Воевода оставался безмолвным.
— Ага, тебя кто-то обидел. Скажи мне кто? — Каган так глянул на своих соратников, что те попятились в страхе.
— Язык на месте, слава Перуну, — криво усмехнулся русс. — Но ты недостойно обращаешься с болярином Руси грозной. А я не желаю речь вести с оскорбителем чести моей! Я аманат, а не пленник. Я воевода и силой ратной держу тебя на замке. Где тот закон, по которому ты поносишь воя русского?!
«Хакан-бек Урак давно бы снес мне голову, а ты…» — презрительно отвернулся Ядрей.
— Кто сказал, что я оскорбил тебя, коназ Ядре? — опешил Асмид. — И как я оскорбил тебя? Ты скажи!
— Вот этот ратник бил меня копьем в бок, когда бесчестно волок пред очи твои, — указал заложник на помертвевшего от ужаса богатура. — Сам он так поступить не осмелится, — значит, это был твой приказ, — добавил Ядрей.

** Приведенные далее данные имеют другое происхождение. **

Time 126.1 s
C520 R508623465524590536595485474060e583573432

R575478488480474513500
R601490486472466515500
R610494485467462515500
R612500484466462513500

— Что-о?! — Каган-беки только бровями шевельнул, как и второй обидчик Ядрея канул в пропасть: этот даже и не пытался сопротивляться.

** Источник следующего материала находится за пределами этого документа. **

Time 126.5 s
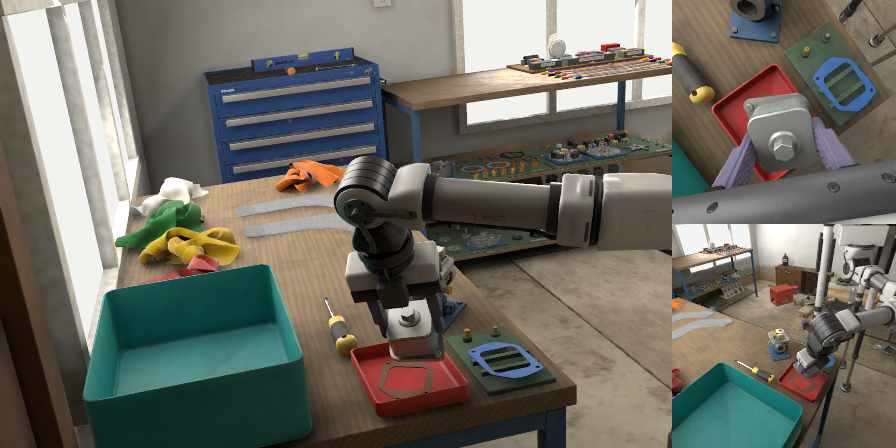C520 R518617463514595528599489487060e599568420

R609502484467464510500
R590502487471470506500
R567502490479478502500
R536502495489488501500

«Так-то, — удовлетворился местью воевода. — Остерегитесь поносить болярина русского, босяки! Теперь послушаем, что высокородным от меня надобно, — злорадно подумал он. — А ведь прав я был, заподозрив, что в тверди кто-то из больших ханов козарских застрял».
— А теперь скажешь ли ты слово? — спросил Асмид.
— Спрашивай, пресветлый хакан-бек. — Ядрей низко поклонился степному властелину.
— Я хочу, чтобы твои богатуры, коназ Ядре, выпустили меня из Саркела. Что скажешь на это?
— Ты не простой хан и не купец, навроде Селюка. Как я могу решать дела, достойные великих! — Теперь воевода говорил почтительно. — О том тебе, хакан-бек, надобно у князя Святослава спрашивать. А потом, заложник я. Моего приказа вои русские не послушают.
— А если я отпущу тебя, как ты тогда решишь? Сто тысяч золотых динаров награды тебе дам.
— Давай! — протянул руку Ядрей, и глаза его при этом излучали едва скрытую насмешку.
— Здесь у меня ничего нет, — смутился Асмид. — Казна там. — Он показал через реку, где кипела битва. — Там получишь. Если ты кагана Святосляба страшишься, тогда иди со мной. Я награжу тебя званием эльтебера, поставлю наместником в Таматарху-Матрегу!
«Твоя Тмутаракань скоро и без того моей станет, — весело подумал Ядрей. — Великий князь обещал мне ее для кормления и торгу. Тож мне — „награжу“! Заяц ты в волчьей шкуре!» А вслух сказал:
— Дай подумать, царь Козарии. Утром я скажу тебе слово мое.
— Утром поздно будет, коназ Ядре. Сейчас решай!
— Ну ежели сейчас… — Воевода спокойно глянул прямо в глаза всевластного хазарина. — Не продам я чести своей и Русь Святую продать не согласен. На что мне злато твое неправедное?
— Тогда я прикажу сбросить тебя с башни! — взвизгнул каган-беки Асмид.
— Я воин! Тридцать лет под мечом живу. Мне ли страшиться смерти? К тому ж ратники мои тотчас порешат хана Магаюра: заложник ведь. И челядина того, что с Селюком был, тож подвесят.
— Тем слугой я был, — не замедлил похвастаться Асмид.
— Да ну-у?! — удивился Ядрей. — Как же Рубач упустил тебя? Не сносить ему головы! Ну и дурак! — Воевода говорил все также спокойно, но спина его похолодела: понял хитрый купец, что на этот раз проторговался и расплачиваться надо будет не звонкой монетой, а самой жизнью…
— Ха! Рубач! — воскликнул Асмид. — Меня сто самых свирепых джиннов не устерегут, а ты — Рубач! Вот видишь? Это перстень царя Сулеймана-ибн-Дауда. Носителю его не страшна никакая западня. Волшебное кольцо Сулеймана развязывает любые путы и разрывает самые крепкие решетки, замки и кандалы!
— Что ж ты, хакан-бек, в таком разе не соломоново кольцо, а меня о подмоге просишь? — хитро прищурился Ядрей.
Асмид опешил от столь простого вопроса. Помолчал, сопя от злости.
Спросил сердито:
— Так куда пойдешь, Ядре-беки? К своим или туда? — Он показал вниз.
— Воля твоя! — твердо ответил воевода.
— Эй, тургуды, — спокойно проговорил каган, — проводите моего гостя в самую лучшую юрту. Принесите ему вкусную еду. Пусть отдыхает бесстрашный коназ Ядре. Он храбрый бек и достоин уважения!.. А ты подумай пока, — обратился он к заложнику. — Завтра утром продолжим наш разговор!